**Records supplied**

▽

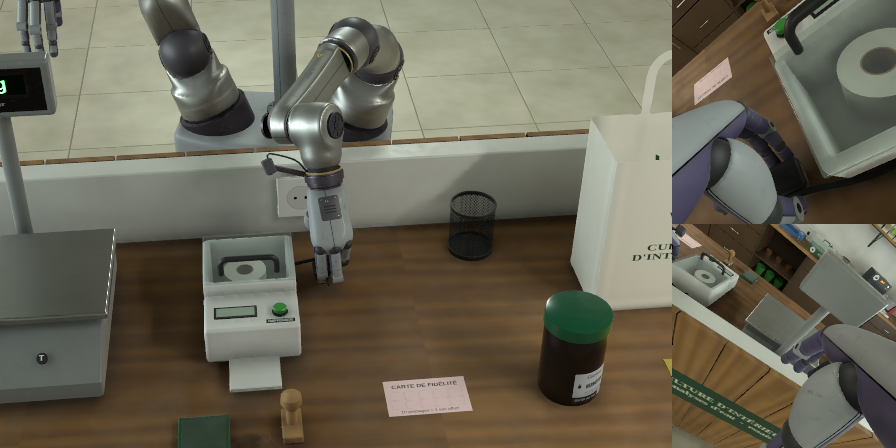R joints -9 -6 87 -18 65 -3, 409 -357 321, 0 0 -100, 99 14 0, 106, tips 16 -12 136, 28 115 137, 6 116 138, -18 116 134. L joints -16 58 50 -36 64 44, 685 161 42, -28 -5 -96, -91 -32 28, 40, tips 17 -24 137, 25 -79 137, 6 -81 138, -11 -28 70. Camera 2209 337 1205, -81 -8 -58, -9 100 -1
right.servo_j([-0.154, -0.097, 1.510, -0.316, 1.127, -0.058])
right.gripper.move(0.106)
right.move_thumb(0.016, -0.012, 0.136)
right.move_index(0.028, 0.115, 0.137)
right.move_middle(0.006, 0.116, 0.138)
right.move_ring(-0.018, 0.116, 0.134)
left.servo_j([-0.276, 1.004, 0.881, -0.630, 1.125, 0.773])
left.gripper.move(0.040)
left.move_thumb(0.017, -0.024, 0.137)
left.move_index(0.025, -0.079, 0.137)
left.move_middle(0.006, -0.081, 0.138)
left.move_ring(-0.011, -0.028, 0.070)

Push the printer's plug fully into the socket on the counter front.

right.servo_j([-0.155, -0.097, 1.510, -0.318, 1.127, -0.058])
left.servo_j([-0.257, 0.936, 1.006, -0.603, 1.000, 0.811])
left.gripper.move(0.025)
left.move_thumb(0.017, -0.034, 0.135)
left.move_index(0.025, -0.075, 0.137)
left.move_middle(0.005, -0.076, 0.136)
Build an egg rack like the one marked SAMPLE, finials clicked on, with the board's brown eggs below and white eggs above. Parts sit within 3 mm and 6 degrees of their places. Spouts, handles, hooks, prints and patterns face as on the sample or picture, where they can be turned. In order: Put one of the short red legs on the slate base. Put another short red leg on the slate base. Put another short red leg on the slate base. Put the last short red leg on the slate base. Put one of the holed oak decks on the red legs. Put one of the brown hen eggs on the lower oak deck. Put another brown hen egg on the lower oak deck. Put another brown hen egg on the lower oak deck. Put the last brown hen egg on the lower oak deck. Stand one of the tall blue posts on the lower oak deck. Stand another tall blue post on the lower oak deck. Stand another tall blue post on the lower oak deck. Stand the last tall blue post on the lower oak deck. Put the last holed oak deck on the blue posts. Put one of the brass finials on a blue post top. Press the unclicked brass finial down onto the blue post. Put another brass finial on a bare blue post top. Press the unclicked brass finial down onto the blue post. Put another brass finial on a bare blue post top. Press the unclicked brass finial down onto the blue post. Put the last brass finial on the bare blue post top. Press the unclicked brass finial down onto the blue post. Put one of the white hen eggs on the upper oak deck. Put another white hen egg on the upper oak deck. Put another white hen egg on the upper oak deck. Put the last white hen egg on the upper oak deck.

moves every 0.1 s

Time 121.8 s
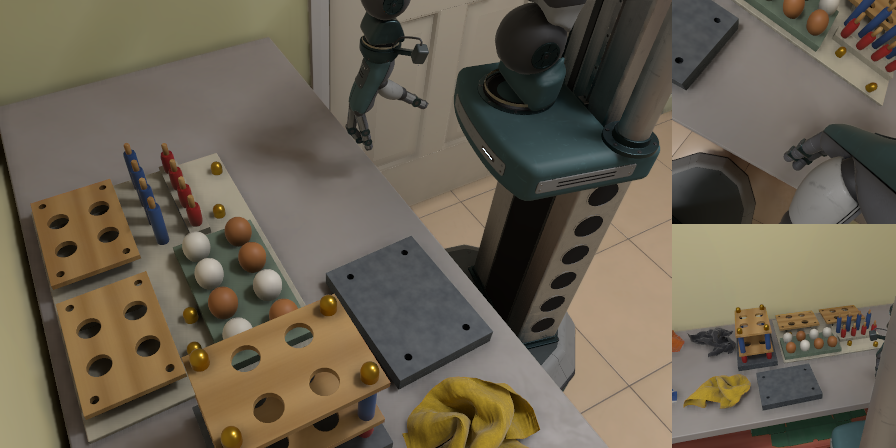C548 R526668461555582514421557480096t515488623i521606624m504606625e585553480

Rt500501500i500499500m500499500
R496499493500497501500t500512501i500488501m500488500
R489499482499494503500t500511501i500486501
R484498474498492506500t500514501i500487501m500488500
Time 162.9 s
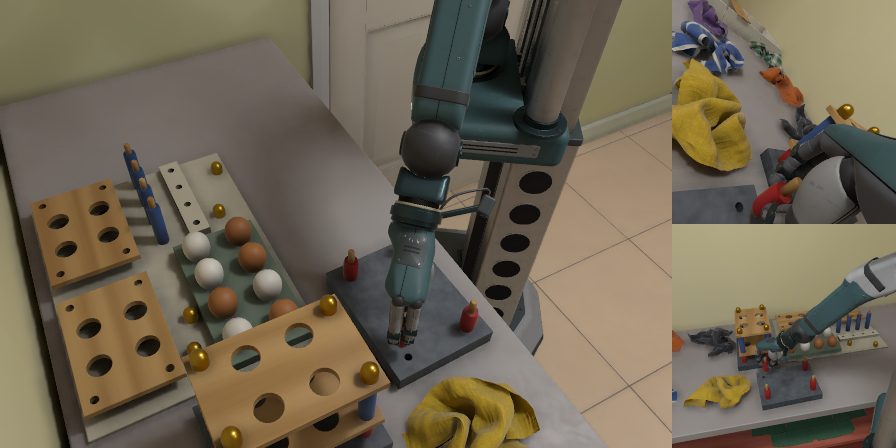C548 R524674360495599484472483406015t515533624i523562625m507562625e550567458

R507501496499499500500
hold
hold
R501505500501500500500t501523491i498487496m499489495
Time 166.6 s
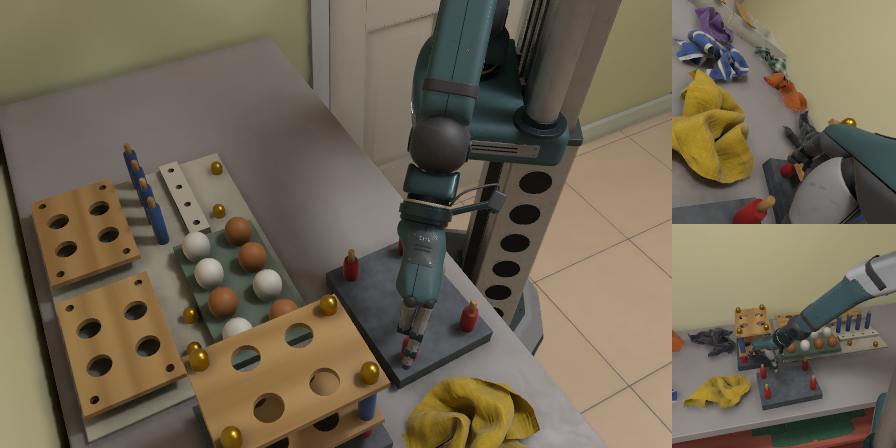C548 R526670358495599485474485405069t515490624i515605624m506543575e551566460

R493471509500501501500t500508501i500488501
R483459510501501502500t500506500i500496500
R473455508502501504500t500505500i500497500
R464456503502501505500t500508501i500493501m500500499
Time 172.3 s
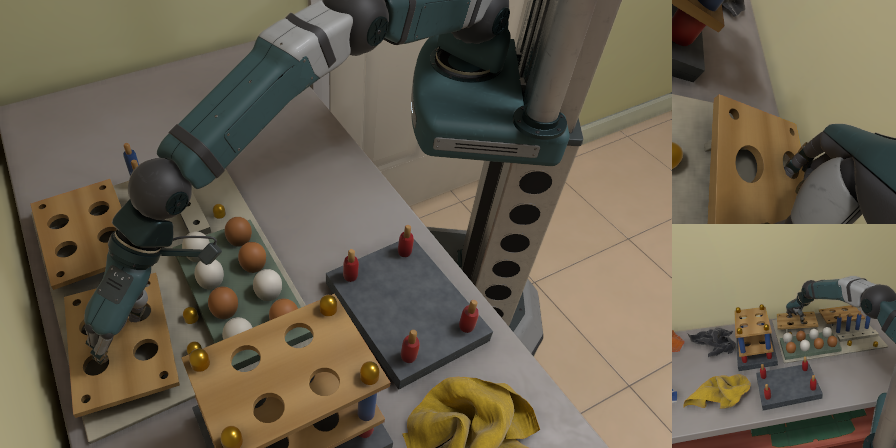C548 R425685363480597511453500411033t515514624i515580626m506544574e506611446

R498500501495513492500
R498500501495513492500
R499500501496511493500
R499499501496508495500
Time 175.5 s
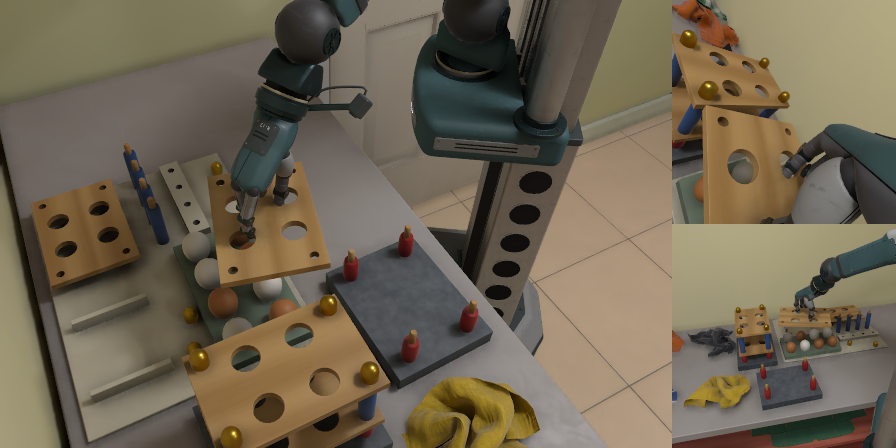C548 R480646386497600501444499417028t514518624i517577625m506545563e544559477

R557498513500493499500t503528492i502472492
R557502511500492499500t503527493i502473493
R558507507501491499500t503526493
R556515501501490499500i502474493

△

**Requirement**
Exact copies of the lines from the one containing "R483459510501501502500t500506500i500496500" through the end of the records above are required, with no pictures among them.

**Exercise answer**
R483459510501501502500t500506500i500496500
R473455508502501504500t500505500i500497500
R464456503502501505500t500508501i500493501m500500499
Time 172.3 s
C548 R425685363480597511453500411033t515514624i515580626m506544574e506611446

R498500501495513492500
R498500501495513492500
R499500501496511493500
R499499501496508495500
Time 175.5 s
C548 R480646386497600501444499417028t514518624i517577625m506545563e544559477

R557498513500493499500t503528492i502472492
R557502511500492499500t503527493i502473493
R558507507501491499500t503526493
R556515501501490499500i502474493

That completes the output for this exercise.